DISCUSSION 1. Oral statement ¶ 6. Jordan was in custody at the Newton Police Department. A detective advised Jordan of his constitutional rights in the presence of another officer. Jordan acknowledged that he understood the explanation and signed a waiver of rights form. Jordan then gave the officers an oral statement. At trial both officers testified as to the substance of the oral statement, with some slight variations. Neither officer recorded nor made any written notations about the statement.
¶ 7. In his statement, Jordan indicated that he had entered the girls' room that night to tell them something, tripped against the bed and his hand landed on the child's thigh. Jordan claims this was inadmissible since no record of the statement had been made by the officers.
¶ 8. A statement by an accused is admissible when he was made aware of his relevant constitutional rights and then subsequently knowingly and intelligently waived those rights prior to making the statement. Moore v. State, 493 So.2d 1301, 1303 (Miss. 1986).
¶ 9. The State offered evidence that Jordan made the statement voluntarily with knowledge of his rights. The officers further stated that there were no promises of leniency, threats, or coercive measures to elicit the statement. Jordan does not dispute this. Instead, he seeks a new evidentiary rule: out of basic fairness and the ease of doing so, no statement taken from an accused during custodial interrogation is admissible unless it is recorded or written out by the officials who procured it. He acknowledges that this is not now the law.
¶ 10. The present requirement for admissibility is that a statement be given voluntarily without promises, threats, or inducements. Richardsonv. State, 722 So.2d 481, 487 (Miss. 1998). There are no requirements regarding the form in which the statement must be memorialized. The present rule is sufficiently protective of the interests of fairness and we decline to suggest its alteration.
2. Verdict ¶ 11. Jordan alleges that the evidence was insufficient to permit a guilty verdict. In the precedent on which he most strongly relies, the evidence showed that the defendant playfully pinched a three-year-old child on her bottom and gave her a kiss on the cheek. Bradford v. State,736 So.2d 464, 467 (Miss. Ct. App. 1999). The court found that this evidence was insufficient to show that the defendant's actions were for the purpose of gratification of lust. *Page 1067
¶ 12. That is hardly our situation. In Bradford the adult and children were in a crowded car and were involved in a game. Several children of varying ages were around when the game was being played. The children were at least awake or able to observe what was happening. In contrast, the evidence supported that Jordan surreptitiously entered the bedroom where the children were sleeping, and touched the body of one of the girls. When he was observed, he ran from the room. He later returned and grabbed the legs of the child, tried to pull her from the bed, then again ran from the room after being observed by others. On his last trip into the bedroom, Jordan apologized and requested that the child tell no one about the activities and promised he would not do it again.

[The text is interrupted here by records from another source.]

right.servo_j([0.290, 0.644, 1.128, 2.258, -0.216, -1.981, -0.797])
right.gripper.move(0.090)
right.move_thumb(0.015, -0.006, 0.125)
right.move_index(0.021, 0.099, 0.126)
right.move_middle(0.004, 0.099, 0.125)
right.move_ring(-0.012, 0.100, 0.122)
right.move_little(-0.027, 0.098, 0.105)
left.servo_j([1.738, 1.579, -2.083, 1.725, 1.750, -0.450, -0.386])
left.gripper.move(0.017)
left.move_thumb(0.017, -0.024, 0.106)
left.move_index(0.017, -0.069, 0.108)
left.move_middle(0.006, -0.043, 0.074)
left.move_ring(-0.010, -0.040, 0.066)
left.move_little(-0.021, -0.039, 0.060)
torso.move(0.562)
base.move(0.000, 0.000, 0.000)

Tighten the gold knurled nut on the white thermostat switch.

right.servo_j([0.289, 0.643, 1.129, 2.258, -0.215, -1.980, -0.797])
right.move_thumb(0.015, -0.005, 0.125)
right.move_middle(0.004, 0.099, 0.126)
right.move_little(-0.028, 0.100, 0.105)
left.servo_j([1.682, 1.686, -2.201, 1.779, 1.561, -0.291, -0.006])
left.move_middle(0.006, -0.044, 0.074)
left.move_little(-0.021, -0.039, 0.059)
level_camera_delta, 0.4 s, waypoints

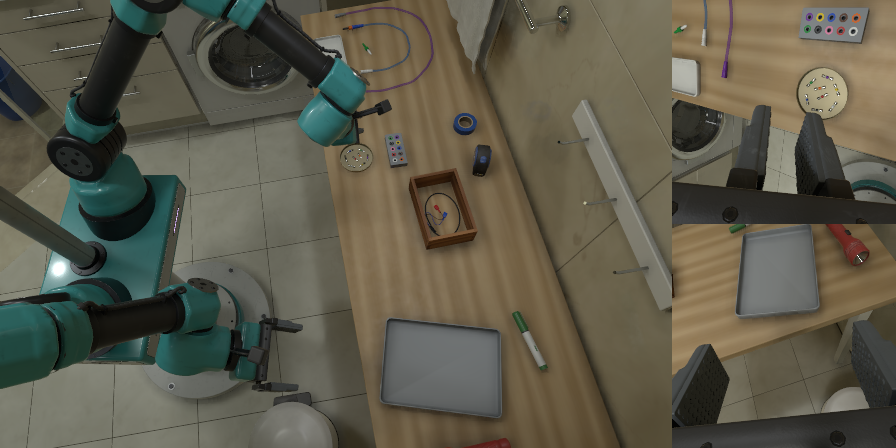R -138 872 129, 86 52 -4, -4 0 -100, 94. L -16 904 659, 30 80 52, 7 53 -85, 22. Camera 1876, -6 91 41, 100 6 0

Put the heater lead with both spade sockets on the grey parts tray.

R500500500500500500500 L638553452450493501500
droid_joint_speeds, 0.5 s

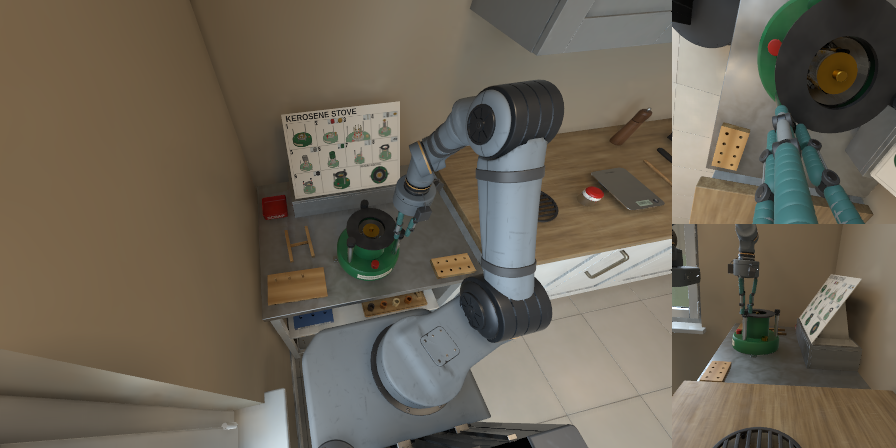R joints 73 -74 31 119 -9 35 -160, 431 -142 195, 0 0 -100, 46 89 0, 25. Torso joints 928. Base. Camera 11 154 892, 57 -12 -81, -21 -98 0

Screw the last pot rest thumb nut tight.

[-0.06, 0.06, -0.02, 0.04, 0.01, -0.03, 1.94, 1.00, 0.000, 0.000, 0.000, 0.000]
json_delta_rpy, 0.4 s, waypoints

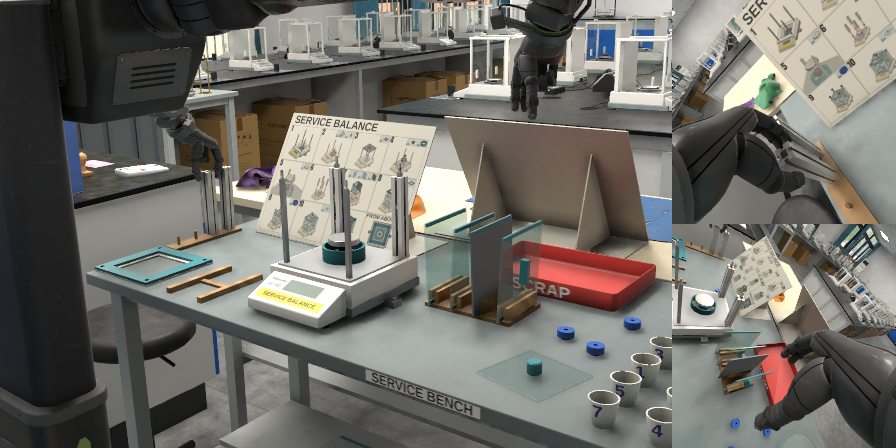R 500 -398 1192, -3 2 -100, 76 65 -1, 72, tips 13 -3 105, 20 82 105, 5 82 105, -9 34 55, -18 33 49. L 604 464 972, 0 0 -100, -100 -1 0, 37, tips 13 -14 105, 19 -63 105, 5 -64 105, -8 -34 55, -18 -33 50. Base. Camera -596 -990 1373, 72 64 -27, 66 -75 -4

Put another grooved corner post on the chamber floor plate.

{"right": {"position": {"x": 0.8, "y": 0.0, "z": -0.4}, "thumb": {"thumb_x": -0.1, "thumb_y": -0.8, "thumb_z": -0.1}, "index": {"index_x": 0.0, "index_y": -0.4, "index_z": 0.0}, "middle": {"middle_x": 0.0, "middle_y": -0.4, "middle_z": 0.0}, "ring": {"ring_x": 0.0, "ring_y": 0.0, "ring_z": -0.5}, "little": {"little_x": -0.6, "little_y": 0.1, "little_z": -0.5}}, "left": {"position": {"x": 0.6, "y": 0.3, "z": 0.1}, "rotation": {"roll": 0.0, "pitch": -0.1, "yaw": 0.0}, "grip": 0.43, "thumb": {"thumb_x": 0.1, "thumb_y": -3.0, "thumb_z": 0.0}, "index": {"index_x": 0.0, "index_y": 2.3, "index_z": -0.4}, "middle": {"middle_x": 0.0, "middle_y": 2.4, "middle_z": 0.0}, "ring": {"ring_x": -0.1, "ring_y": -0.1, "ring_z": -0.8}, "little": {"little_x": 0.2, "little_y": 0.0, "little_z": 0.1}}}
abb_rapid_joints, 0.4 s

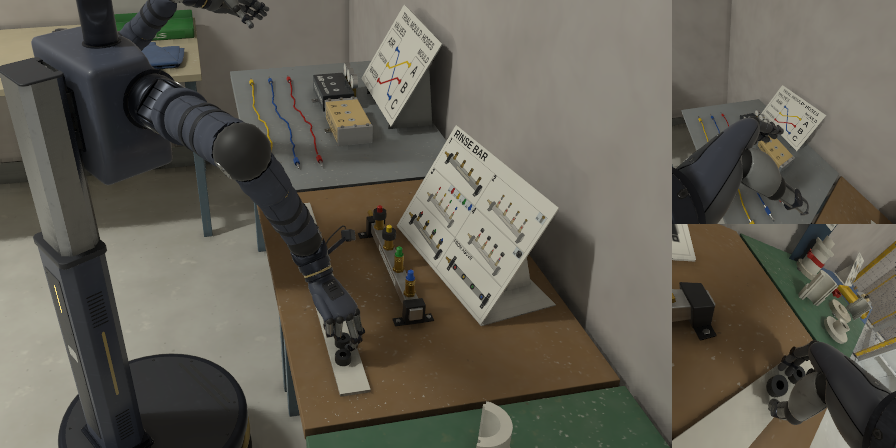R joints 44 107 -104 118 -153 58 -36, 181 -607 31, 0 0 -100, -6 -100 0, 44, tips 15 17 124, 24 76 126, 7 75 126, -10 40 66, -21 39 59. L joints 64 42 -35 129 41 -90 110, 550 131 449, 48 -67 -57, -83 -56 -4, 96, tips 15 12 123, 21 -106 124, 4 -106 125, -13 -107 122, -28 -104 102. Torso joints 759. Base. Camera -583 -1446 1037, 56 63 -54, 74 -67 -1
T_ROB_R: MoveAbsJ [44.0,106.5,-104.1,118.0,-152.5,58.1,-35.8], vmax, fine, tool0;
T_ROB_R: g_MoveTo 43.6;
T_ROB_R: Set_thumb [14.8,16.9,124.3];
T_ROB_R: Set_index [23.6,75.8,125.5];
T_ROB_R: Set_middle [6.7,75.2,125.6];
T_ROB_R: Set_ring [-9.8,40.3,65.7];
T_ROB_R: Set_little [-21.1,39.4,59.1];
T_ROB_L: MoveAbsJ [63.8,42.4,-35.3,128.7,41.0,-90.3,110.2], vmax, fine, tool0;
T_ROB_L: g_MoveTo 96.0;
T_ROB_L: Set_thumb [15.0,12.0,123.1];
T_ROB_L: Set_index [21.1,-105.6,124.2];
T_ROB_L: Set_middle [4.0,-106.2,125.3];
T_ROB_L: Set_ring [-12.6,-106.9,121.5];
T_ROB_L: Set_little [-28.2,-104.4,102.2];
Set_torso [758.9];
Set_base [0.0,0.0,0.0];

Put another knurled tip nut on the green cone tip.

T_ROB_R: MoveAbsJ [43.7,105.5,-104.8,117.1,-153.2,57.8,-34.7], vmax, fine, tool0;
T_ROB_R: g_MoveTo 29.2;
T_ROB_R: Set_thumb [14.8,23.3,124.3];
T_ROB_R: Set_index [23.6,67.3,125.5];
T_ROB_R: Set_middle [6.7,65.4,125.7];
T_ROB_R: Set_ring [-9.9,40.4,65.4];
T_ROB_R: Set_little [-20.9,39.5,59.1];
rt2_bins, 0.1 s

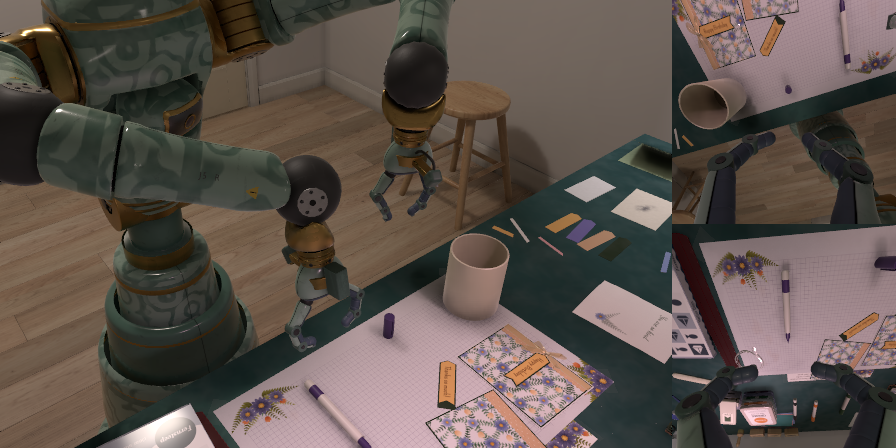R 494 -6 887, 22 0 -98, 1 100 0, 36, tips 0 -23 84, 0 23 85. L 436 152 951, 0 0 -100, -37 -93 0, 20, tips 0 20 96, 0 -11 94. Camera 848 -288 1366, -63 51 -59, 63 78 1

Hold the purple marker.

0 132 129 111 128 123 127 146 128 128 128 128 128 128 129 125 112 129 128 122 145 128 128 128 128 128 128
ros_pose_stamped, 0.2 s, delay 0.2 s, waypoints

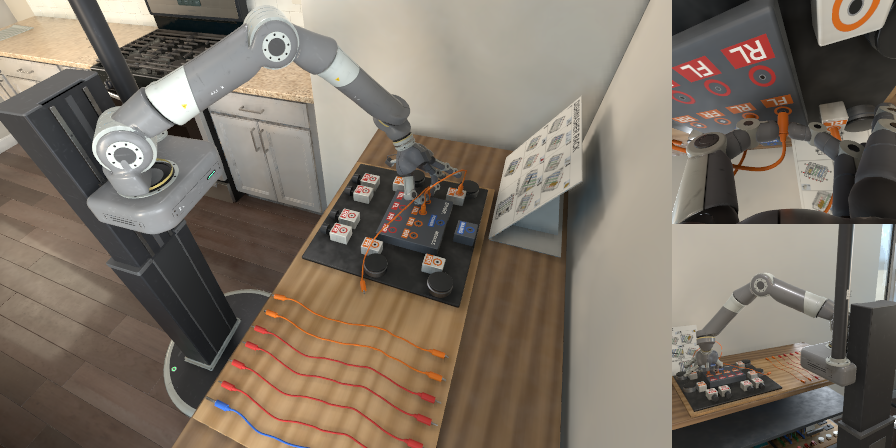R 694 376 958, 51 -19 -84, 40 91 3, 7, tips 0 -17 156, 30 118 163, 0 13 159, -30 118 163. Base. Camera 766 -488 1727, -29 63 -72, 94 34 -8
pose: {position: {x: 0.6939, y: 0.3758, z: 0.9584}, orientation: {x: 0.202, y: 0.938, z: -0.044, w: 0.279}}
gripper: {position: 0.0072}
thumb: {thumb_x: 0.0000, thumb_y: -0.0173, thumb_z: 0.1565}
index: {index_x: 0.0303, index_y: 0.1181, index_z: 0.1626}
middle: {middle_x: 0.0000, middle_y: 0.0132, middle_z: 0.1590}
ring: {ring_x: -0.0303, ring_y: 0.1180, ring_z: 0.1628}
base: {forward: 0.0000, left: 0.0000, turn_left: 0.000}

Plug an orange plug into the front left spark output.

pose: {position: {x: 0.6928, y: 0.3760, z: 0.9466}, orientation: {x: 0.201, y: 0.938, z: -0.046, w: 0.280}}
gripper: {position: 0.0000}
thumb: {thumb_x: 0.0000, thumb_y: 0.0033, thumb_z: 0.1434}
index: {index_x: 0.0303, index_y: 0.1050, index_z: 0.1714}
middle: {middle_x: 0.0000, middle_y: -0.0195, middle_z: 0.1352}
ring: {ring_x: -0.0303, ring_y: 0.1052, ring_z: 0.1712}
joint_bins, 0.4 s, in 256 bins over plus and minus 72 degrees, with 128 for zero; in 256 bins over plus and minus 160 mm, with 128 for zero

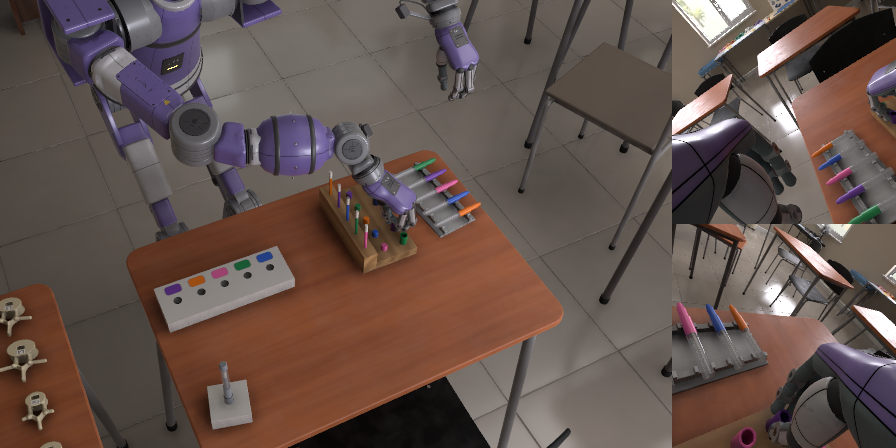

¶ 13. The jury is charged with deciding credibility after evaluating conflicting testimony. Wetz v. State, 503 So.2d 803, 807 (Miss. 1987). The jury was able to hear the testimonies of the girls and Jordan. The jury observed their demeanor and presentation of the facts. We find no error in the conclusion reached by the jury.
¶ 14. THE JUDGMENT OF THE CIRCUIT COURT OF NEWTON COUNTY OF CONVICTIONOF GRATIFICATION OF LUST AND SENTENCE OF THIRTEEN YEARS IN THE CUSTODY OFTHE MISSISSIPPI DEPARTMENT OF CORRECTIONS IS AFFIRMED. ALL COSTS OF THISAPPEAL ARE ASSESSED TO NEWTON COUNTY. McMILLIN, C.J., KING, P.J., BRIDGES, THOMAS, LEE, IRVING, MYERS,CHANDLER AND GRIFFIS, JJ., CONCUR.